The transition relation \(\mathop {\xrightarrow {~~}}\) is described in the following. \(\texttt{SKP}\) only changes the local state, not the registers or the ADT value. \(\texttt{WRITE}(\mathsf {\texttt {r}, \textsf{d}})\) sets the value of the register \(\texttt {r}\) to \(\textsf{d}\). \(\texttt{READ}(\mathsf {\texttt {r}, \textsf{d}})\) is only enabled if the value of \(\texttt {r}\) is \(\textsf{d}\), it does not change the value. The operations in \(\textsf{Ops}\) work as usually, they do not change any register. We define the state reachability problem for register machines as \(\mathcal {R}(\textsf{A})\)-Reach in the usual way. A state \(\textsf{q}_\textsf{final}\in \textsf{Q}\) is reachable if there is a run of the transition system defined by the semantics of \(\mathcal {R}(\textsf{A})\) that starts in the initial configuration and ends in a configuration with state \(\textsf{q}_\textsf{final}\).

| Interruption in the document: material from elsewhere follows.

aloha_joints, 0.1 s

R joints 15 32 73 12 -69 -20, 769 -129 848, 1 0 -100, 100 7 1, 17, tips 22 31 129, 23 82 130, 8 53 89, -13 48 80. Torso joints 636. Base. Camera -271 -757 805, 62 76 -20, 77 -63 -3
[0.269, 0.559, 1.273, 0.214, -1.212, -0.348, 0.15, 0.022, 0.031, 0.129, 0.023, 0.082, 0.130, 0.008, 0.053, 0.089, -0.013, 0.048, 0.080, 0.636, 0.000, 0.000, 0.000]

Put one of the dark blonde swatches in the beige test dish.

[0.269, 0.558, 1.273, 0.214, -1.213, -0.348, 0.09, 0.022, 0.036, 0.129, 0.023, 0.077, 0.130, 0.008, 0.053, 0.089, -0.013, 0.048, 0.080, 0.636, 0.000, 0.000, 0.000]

6.1 Simulating Pivot Abstraction by Register Machines

In this section we will show how to simulate the pivot abstraction by a register machine. The idea is to save the book-keeping state (except for the local state) in the registers. Given a process description \(\textsf{Proc}= \langle \textsf{Q}^\textsf{Proc}, \textsf{q}_\textsf{init}^\textsf{Proc}, \delta ^\textsf{Proc}\rangle \) for an ADT \(\textsf{A}\), we construct a register machine \(\mathcal {R}(\textsf{A})= \langle \textsf{Q}, \textsf{q}_\textsf{init},\delta \rangle \) that simulates the pivot semantics as follows. The set of registers is

$$\begin{aligned} { \textsf{Regs}:= \{ \textsf{Lw}(\textsf{x}), \textsf{rk}_\textsf{Vars}(\textsf{x}), \textsf{rk}_\textsf{Msgs}(\textsf{msg}), {\phi _E}, {\phi _L}(\textsf{x}), {\phi _{L}^{\max }}, {\phi _P}, \textsf{rk}_\textsf{nxt} \mid \textsf{x}\in \textsf{Vars}, \textsf{msg}\in \textsf{Msgs}\}~. } \end{aligned}$$

The registers \(\textsf{rk}_\textsf{Vars}(\textsf{x})\) and \(\textsf{rk}_\textsf{Msgs}(\textsf{msg})\) hold the rank of each variable and message, respectively. This implicitly gives rise to an update sequence. The auxiliary register \(\textsf{rk}_\textsf{nxt}\) is used to initialize the other rank registers, as will be explained later on. The remaining registers correspond to their respective counterparts in the pivot abstraction. Note that the number of registers is linear in the number of messages \(|\textsf{Msgs}|\). The domain of the registers is defined to be \(\textsf{Dom}= \{ 0, \dots , |\textsf{Msgs}|+ 1 \}\). Since the TSO memory domain is finite, we can assume w.l.o.g. that the memory values are positive integers. If \(\textsf{Lw}(\textsf{x})= 0\), it means that there has been no write on \(\textsf{x}\) and it still holds the initial value. The set of states \(\textsf{Q}\) contains \(\textsf{Q}^\textsf{Proc}\cup \{\textsf{q}_\textsf{init}^\mathcal {R}(\textsf{A}), \textsf{q}_\textsf{init}^\textsf{ptr}\}\) as well as a number of (unnamed) auxiliary states that will be used in the following.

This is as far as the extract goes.